If your cousin and husband have been able to only spend half their net income on living expenses, then they are in a great position. In my current goals at moneystepper, I aim for 60% (Goal #3), but this is extremely frugal. 50% is absolutely fine (in fact, it is probably better than 95% of the US population).
She will have income from 2 retirement pensions – she will still get her husband’s as he chose to have a survivor benefit when he retired and she will also have her state teacher’s retirement pension.
This will really help. Survivor’s benefit pensions are becoming less common, so from a financial perspective, it is good that your cousin and husband have this set up. A survivor benefit pension is essentially a benefit option that will let you continue to receive monthly benefits for the rest of your life from your spouse’s pension if your spouse should die before you.
It is unlikely that your cousin will receive the same level of pension once her husband is no longer alive, but she should still receive a good proportion. She should ask the pension plan administrator to determine how much she would get under the current agreement.
The most standard example of a survivor benefit pension is:
- If you and your spouse choose to receive his pension as a lifetime benefit, while your spouse is alive, you and your spouse might receive $1,600 a month in pension benefits. It would stop when he dies.
- However, under a joint and survivor annuity, the benefit might be $1,300 a month while your spouse is alive (a little less). When he dies, your benefit would be $650 a month for as long as you live.
If we add the contribution of the survivor pension to your cousin’s state teachers retirement pension, then the pension income that your cousin will receive should be sufficient to cover reasonable living expenses, especially considering that…
This person has no debt and is mortgage free.
This will make things much easier.
They paid off their mortgage 8 years ago.
Even better.
And she has an investment portfolio worth just under $600K and an “emergency fund” of about $30,000 and 2 new paid for vehicles.

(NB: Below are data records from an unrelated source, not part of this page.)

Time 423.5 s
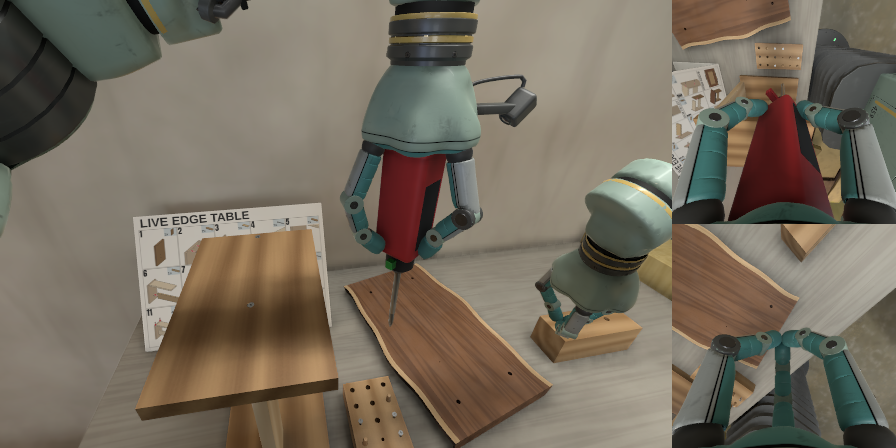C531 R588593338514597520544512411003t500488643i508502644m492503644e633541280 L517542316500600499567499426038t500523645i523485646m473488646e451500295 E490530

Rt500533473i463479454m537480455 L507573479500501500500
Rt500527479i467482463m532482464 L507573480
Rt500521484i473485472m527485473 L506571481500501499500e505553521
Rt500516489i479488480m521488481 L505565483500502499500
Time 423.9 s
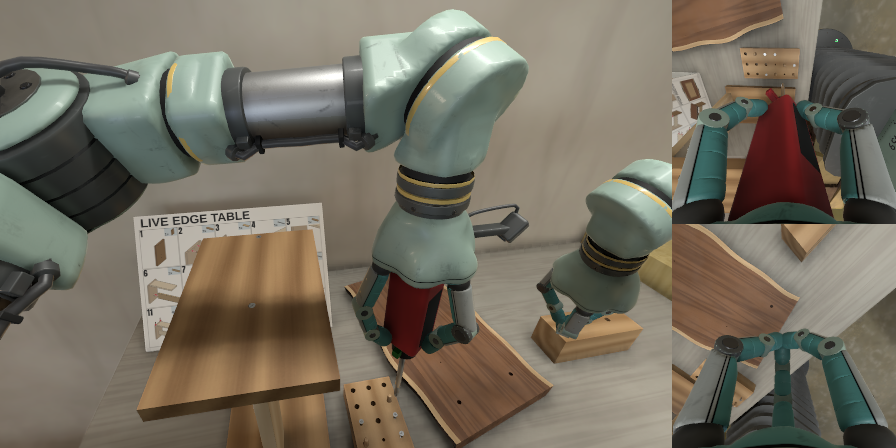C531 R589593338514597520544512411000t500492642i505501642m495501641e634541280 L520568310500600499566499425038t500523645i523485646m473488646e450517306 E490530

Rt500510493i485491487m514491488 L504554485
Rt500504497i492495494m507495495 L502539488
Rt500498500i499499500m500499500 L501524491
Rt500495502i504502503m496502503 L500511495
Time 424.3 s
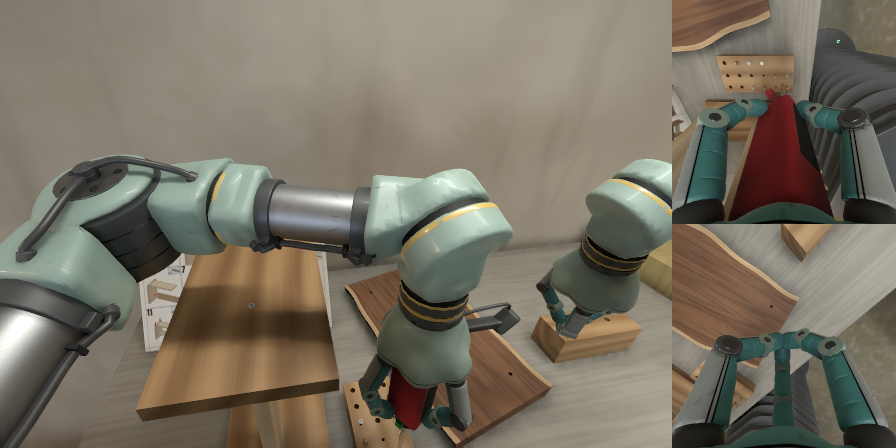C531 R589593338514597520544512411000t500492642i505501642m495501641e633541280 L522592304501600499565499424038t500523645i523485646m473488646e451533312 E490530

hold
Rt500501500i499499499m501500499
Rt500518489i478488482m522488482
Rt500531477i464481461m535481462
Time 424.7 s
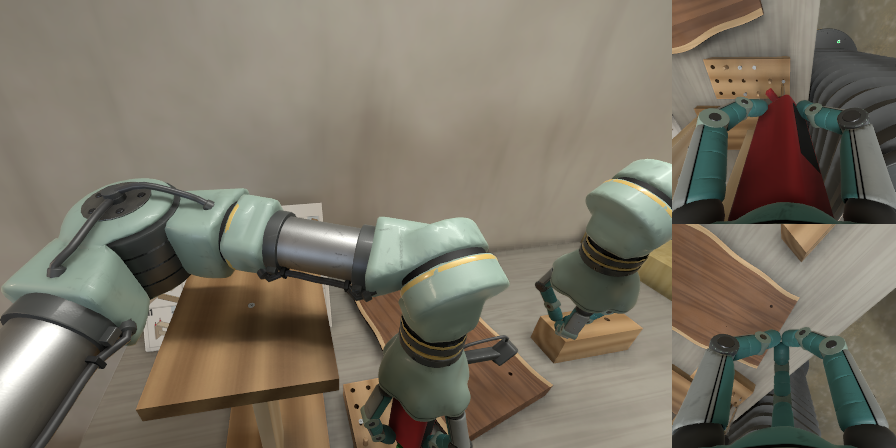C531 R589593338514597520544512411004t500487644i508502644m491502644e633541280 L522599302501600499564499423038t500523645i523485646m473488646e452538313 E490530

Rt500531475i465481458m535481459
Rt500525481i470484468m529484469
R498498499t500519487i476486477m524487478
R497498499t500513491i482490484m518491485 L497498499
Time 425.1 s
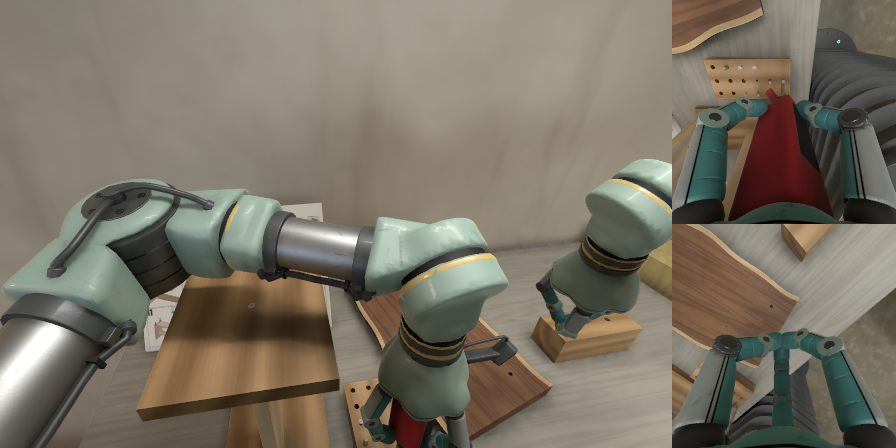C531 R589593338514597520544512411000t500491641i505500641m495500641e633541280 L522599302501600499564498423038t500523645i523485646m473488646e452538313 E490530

Financially speaking, your cousin and husband will be fine. Just based on the $600k alone, annual returns of only 4% above inflation (returns from retail estate and the stock market historically outperform this figure) would provide her with $24,000 annual income. Because this is above inflation, it ensures if she spends all this income annually, her future income from her investment portfolio will continue to increase in line with inflation forever. Hopefully, her “investment portfolio” is tax protected (IRA, 401k, etc). If not, her actual returns will be slightly less following taxes.

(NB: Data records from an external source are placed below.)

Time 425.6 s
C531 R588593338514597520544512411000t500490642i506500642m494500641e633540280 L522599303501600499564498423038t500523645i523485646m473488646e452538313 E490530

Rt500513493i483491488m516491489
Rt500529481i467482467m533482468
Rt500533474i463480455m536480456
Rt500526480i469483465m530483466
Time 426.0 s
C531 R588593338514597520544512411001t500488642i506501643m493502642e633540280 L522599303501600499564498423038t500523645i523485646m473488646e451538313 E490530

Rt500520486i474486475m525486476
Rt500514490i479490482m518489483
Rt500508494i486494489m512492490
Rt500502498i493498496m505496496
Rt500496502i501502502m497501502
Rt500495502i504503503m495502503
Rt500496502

$24k is equal to $2k per month which, without any mortgage or other debt payments to make, should be a reasonable amount to live on. Also, remember that this is in addition to the aforementioned retirement pensions, so her actual “income” each year will be significantly higher than this.

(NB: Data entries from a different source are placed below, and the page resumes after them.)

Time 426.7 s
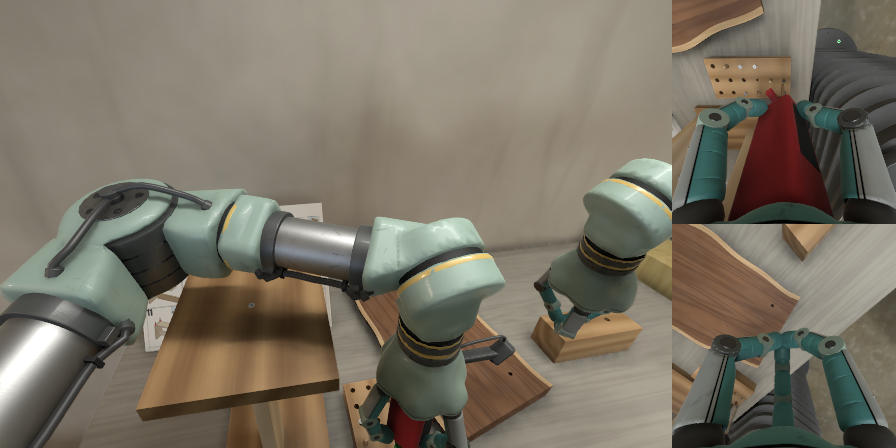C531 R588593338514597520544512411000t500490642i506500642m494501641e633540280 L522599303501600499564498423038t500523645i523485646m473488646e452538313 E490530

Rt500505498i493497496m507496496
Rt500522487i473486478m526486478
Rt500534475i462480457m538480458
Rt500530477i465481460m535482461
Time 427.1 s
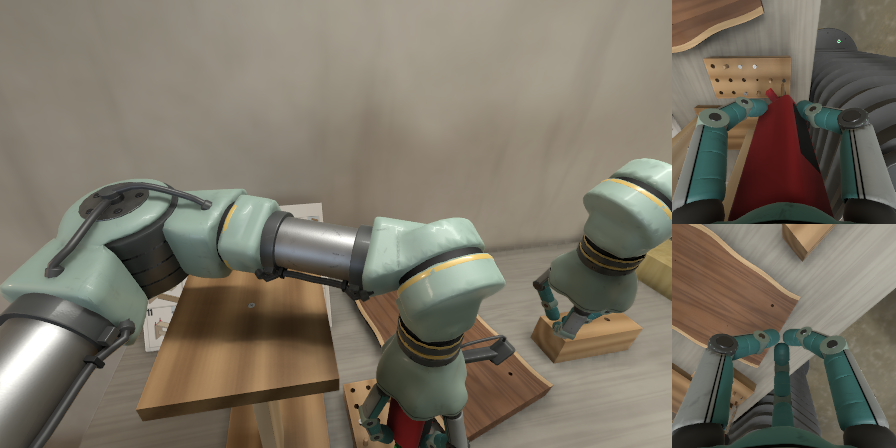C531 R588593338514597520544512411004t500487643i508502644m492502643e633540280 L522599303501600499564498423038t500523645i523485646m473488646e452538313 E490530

Thanks for any opinion you might care to share with me.
Years of living within their means has put your cousin and her husband in a financially strong position. Because of this, their financial future isn’t something that they need to stress about too much in the coming months. Instead, they can concentrate completely on enjoying the time they have left together.
I would also recommend that they seek professional face-to-face advice from a financial planner regarding the details of estate planning, their $600k investment and the other issues raised in these questions.
I hope that advice helps and I wish you, your cousin and her husband all the best.
Do you have any additional advice for this reader?
Ray @ Squirrelers says
Sounds like a sensible plan. One question I have is: where they are located, is there any substantial pension obligation risk? There has been a major city here in the US that declared bankruptcy and the viability of expected pension payments has been a big question for many.